Simulating Colliding Black Holes Using Falcon

Written by: Kelsey Swenson, IIDS Scientific Writing Intern

As two black holes orbit in space, they emit gravitational waves into the universe. These waves carry energy keeping the black holes apart. But as the waves get stronger, the black holes can spiral towards each other and merge into one giant black hole.

In nearby Hanford, Washington in 2015, the first ever gravitational wave was detected by humanity. A LIGO (laser interferometer gravitational wave observatory) detected the waves coming from a colliding pair of black holes 1.3 billion light years away. Indeed, LIGO has unveiled an aspect of the Universe that was previously unseen, and its discoveries resulted in the leaders of LIGO being awarded the 2017 Nobel Prize in Physics.

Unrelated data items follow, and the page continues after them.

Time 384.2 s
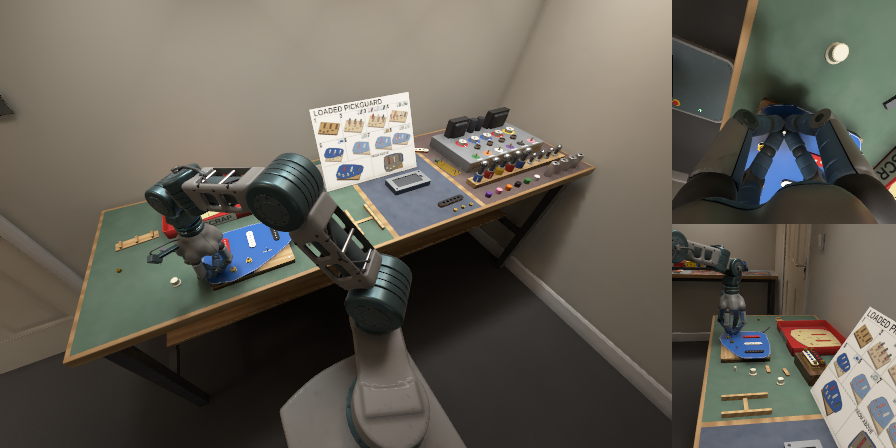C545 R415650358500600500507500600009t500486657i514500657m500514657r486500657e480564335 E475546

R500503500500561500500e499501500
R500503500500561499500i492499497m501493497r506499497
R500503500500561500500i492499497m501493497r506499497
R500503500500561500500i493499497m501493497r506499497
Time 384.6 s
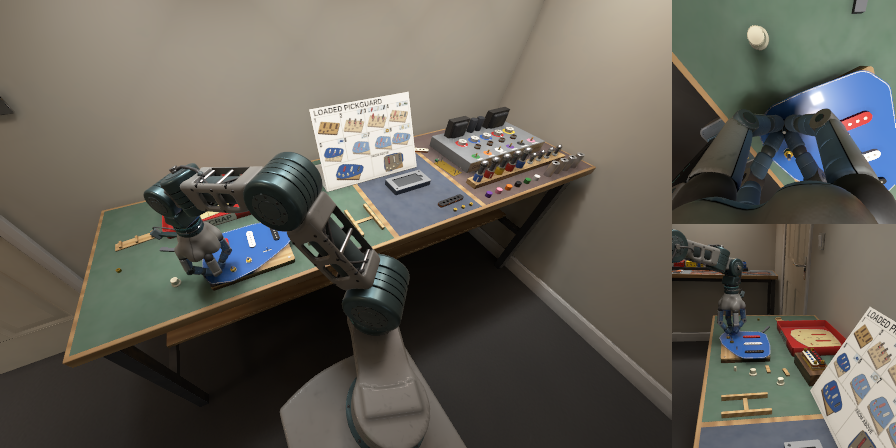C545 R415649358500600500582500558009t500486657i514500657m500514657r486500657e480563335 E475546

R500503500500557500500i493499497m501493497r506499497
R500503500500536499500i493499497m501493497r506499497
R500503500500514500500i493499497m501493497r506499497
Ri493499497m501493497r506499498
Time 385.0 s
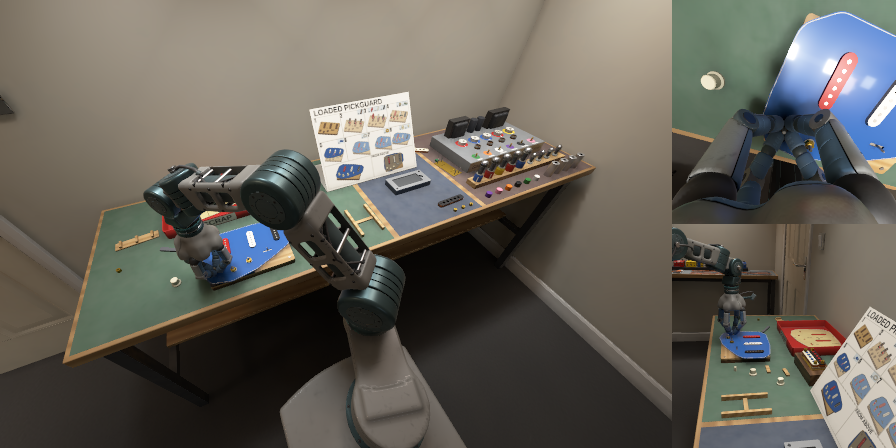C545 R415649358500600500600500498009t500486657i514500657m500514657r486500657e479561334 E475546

Zachariah Etienne, a computational astrophysicist and associate professor at the University of Idaho, simulates these colliding black holes using the Falcon supercomputer. These simulations provide the foundation for our understanding of the black holes and how they orbit.

“Gravitational waves from colliding black holes encode critically important information about the black holes, but extracting this information requires comparing the observed waves with millions of theoretical predictions,” he says. “These theoretical predictions are based on simulations of colliding black holes that solve the equations of Einsteinian gravity.”

Falcon provides a fast way for Etienne to perform trial simulations as he prepares the underlying software to release to the public to use on their computers.

Etienne aims to enlist volunteers from around the world to participate in future colliding black hole simulations. To include volunteers, he is working on a project titled BlackHoles@Home that implements new techniques to perform these simulations on desktop computers.

He hopes to gather a huge group of volunteers performing these simulations on their computers that will “help generate the largest and most accurate catalog of theoretical predictions for colliding black hole gravitational waves,” he says.

“The research is quite timely,” he says, “as the LIGO telescopes are about to come online again in the coming months with the greatest sensitivity ever, and future gravitational wave telescopes will only improve on the current state-of-the-art.”